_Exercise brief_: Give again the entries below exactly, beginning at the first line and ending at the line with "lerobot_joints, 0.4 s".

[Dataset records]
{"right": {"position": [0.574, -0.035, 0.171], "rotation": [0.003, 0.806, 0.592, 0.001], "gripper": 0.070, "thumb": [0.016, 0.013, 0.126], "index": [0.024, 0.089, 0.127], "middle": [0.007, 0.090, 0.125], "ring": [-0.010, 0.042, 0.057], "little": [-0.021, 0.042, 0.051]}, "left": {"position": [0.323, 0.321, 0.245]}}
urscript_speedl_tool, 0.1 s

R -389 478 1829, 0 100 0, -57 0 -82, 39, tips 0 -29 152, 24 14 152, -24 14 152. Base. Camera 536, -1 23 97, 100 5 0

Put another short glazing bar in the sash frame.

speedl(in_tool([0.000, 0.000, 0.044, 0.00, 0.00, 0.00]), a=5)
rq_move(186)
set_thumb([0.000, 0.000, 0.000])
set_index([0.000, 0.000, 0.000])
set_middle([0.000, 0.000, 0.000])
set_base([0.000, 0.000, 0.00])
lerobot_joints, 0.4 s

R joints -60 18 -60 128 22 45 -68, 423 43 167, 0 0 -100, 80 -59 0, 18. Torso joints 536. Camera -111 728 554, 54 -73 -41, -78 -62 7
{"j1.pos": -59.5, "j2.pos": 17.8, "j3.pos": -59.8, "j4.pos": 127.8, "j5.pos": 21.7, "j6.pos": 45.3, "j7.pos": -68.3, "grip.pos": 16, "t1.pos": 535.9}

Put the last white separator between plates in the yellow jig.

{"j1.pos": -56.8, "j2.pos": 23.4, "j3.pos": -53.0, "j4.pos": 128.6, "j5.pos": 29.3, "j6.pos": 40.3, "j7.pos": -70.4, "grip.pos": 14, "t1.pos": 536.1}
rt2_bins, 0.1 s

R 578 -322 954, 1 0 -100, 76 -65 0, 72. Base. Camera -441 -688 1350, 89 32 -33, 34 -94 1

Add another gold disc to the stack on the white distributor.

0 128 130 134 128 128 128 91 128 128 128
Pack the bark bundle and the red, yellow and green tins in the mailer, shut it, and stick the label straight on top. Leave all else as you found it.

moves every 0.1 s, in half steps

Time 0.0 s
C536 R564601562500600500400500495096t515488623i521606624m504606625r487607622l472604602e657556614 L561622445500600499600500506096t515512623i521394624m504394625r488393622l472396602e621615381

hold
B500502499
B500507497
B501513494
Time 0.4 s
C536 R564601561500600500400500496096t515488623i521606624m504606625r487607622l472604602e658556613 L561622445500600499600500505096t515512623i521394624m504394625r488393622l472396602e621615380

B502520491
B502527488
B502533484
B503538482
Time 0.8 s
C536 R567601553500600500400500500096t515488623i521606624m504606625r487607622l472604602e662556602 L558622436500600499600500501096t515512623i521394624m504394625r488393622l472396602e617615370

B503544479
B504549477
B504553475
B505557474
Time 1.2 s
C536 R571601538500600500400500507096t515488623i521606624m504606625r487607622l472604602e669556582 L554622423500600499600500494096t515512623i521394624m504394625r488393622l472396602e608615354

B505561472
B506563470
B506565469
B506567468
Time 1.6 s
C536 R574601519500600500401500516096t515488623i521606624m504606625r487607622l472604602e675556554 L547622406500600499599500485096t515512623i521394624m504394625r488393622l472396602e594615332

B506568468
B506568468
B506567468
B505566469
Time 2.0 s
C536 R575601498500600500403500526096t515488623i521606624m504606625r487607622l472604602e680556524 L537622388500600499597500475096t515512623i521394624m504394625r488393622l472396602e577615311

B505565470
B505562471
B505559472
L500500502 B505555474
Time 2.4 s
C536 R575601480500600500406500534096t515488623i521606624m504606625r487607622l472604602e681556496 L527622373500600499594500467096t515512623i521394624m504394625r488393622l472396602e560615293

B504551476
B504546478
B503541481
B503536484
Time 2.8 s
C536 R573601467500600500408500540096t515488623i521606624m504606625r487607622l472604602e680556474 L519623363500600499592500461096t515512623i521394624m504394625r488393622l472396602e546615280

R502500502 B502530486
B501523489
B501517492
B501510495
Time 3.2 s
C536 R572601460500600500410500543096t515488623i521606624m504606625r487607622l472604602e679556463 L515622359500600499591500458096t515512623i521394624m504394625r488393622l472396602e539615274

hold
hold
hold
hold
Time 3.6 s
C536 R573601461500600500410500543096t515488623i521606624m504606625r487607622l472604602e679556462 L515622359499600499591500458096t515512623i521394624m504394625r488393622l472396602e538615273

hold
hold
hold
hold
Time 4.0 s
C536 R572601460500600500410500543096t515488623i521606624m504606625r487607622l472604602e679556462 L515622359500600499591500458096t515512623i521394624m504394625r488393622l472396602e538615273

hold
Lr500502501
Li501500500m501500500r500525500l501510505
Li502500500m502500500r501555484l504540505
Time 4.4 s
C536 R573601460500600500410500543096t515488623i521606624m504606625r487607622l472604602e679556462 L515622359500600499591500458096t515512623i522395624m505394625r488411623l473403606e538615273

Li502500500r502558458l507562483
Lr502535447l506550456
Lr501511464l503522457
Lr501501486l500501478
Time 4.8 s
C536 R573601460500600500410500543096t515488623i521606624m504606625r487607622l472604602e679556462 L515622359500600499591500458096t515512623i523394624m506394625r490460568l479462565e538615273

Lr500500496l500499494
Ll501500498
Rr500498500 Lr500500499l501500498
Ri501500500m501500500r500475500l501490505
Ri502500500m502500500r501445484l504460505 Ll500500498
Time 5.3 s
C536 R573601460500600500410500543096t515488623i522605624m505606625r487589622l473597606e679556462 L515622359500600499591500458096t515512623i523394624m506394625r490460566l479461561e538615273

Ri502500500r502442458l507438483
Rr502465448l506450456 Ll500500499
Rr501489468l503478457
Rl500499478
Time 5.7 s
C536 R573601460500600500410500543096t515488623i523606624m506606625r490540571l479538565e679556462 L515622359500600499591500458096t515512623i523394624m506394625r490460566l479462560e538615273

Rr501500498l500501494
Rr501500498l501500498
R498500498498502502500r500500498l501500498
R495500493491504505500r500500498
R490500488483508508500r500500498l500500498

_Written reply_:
{"right": {"position": [0.574, -0.035, 0.171], "rotation": [0.003, 0.806, 0.592, 0.001], "gripper": 0.070, "thumb": [0.016, 0.013, 0.126], "index": [0.024, 0.089, 0.127], "middle": [0.007, 0.090, 0.125], "ring": [-0.010, 0.042, 0.057], "little": [-0.021, 0.042, 0.051]}, "left": {"position": [0.323, 0.321, 0.245]}}
urscript_speedl_tool, 0.1 s

R -389 478 1829, 0 100 0, -57 0 -82, 39, tips 0 -29 152, 24 14 152, -24 14 152. Base. Camera 536, -1 23 97, 100 5 0

Put another short glazing bar in the sash frame.

speedl(in_tool([0.000, 0.000, 0.044, 0.00, 0.00, 0.00]), a=5)
rq_move(186)
set_thumb([0.000, 0.000, 0.000])
set_index([0.000, 0.000, 0.000])
set_middle([0.000, 0.000, 0.000])
set_base([0.000, 0.000, 0.00])
lerobot_joints, 0.4 s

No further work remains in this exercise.